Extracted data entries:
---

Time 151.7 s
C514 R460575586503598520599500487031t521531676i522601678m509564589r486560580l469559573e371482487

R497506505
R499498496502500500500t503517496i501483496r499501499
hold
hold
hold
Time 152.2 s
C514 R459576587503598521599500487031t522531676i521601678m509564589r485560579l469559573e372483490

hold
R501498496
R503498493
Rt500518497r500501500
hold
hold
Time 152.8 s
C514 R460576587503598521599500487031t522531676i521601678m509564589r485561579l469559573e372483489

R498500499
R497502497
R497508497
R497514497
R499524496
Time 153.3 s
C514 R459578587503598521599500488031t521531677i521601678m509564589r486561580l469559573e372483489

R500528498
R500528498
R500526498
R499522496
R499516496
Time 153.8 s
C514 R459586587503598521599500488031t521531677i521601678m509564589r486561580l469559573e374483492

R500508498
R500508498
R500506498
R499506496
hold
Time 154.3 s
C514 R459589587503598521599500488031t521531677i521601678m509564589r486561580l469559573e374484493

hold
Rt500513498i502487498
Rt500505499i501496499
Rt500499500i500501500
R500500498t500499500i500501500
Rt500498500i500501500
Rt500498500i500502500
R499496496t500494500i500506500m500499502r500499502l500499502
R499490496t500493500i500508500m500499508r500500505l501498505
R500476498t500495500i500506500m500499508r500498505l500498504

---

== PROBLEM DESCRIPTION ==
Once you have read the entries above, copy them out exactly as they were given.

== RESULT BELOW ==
Time 151.7 s
C514 R460575586503598520599500487031t521531676i522601678m509564589r486560580l469559573e371482487

R497506505
R499498496502500500500t503517496i501483496r499501499
hold
hold
hold
Time 152.2 s
C514 R459576587503598521599500487031t522531676i521601678m509564589r485560579l469559573e372483490

hold
R501498496
R503498493
Rt500518497r500501500
hold
hold
Time 152.8 s
C514 R460576587503598521599500487031t522531676i521601678m509564589r485561579l469559573e372483489

R498500499
R497502497
R497508497
R497514497
R499524496
Time 153.3 s
C514 R459578587503598521599500488031t521531677i521601678m509564589r486561580l469559573e372483489

R500528498
R500528498
R500526498
R499522496
R499516496
Time 153.8 s
C514 R459586587503598521599500488031t521531677i521601678m509564589r486561580l469559573e374483492

R500508498
R500508498
R500506498
R499506496
hold
Time 154.3 s
C514 R459589587503598521599500488031t521531677i521601678m509564589r486561580l469559573e374484493

hold
Rt500513498i502487498
Rt500505499i501496499
Rt500499500i500501500
R500500498t500499500i500501500
Rt500498500i500501500
Rt500498500i500502500
R499496496t500494500i500506500m500499502r500499502l500499502
R499490496t500493500i500508500m500499508r500500505l501498505
R500476498t500495500i500506500m500499508r500498505l500498504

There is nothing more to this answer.